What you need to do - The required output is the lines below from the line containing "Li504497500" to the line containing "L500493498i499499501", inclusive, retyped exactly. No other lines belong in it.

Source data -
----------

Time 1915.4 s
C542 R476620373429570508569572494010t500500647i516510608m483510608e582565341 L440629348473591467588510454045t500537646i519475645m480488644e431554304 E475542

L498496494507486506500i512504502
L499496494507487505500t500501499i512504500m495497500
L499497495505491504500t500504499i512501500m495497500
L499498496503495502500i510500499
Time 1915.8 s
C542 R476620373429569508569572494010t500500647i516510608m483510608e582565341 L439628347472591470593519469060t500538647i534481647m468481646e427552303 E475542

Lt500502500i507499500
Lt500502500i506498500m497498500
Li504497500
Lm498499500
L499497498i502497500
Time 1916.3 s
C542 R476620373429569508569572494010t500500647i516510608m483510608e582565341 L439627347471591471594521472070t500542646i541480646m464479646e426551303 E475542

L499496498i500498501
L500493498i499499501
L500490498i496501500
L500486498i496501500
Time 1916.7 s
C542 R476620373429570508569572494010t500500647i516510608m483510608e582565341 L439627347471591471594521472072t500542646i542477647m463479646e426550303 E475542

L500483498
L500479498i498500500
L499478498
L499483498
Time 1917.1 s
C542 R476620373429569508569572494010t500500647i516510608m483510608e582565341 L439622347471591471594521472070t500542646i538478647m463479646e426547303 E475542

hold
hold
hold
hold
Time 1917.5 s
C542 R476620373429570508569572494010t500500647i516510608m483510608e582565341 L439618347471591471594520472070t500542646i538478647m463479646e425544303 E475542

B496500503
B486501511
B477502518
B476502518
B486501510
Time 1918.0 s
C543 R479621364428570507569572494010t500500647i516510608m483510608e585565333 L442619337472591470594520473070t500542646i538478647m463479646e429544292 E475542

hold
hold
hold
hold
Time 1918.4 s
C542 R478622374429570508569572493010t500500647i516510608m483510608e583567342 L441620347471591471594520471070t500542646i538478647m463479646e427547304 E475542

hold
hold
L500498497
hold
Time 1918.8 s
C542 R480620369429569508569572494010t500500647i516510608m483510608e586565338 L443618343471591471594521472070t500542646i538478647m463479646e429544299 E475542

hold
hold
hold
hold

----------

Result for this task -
Li504497500
Lm498499500
L499497498i502497500
Time 1916.3 s
C542 R476620373429569508569572494010t500500647i516510608m483510608e582565341 L439627347471591471594521472070t500542646i541480646m464479646e426551303 E475542

L499496498i500498501
L500493498i499499501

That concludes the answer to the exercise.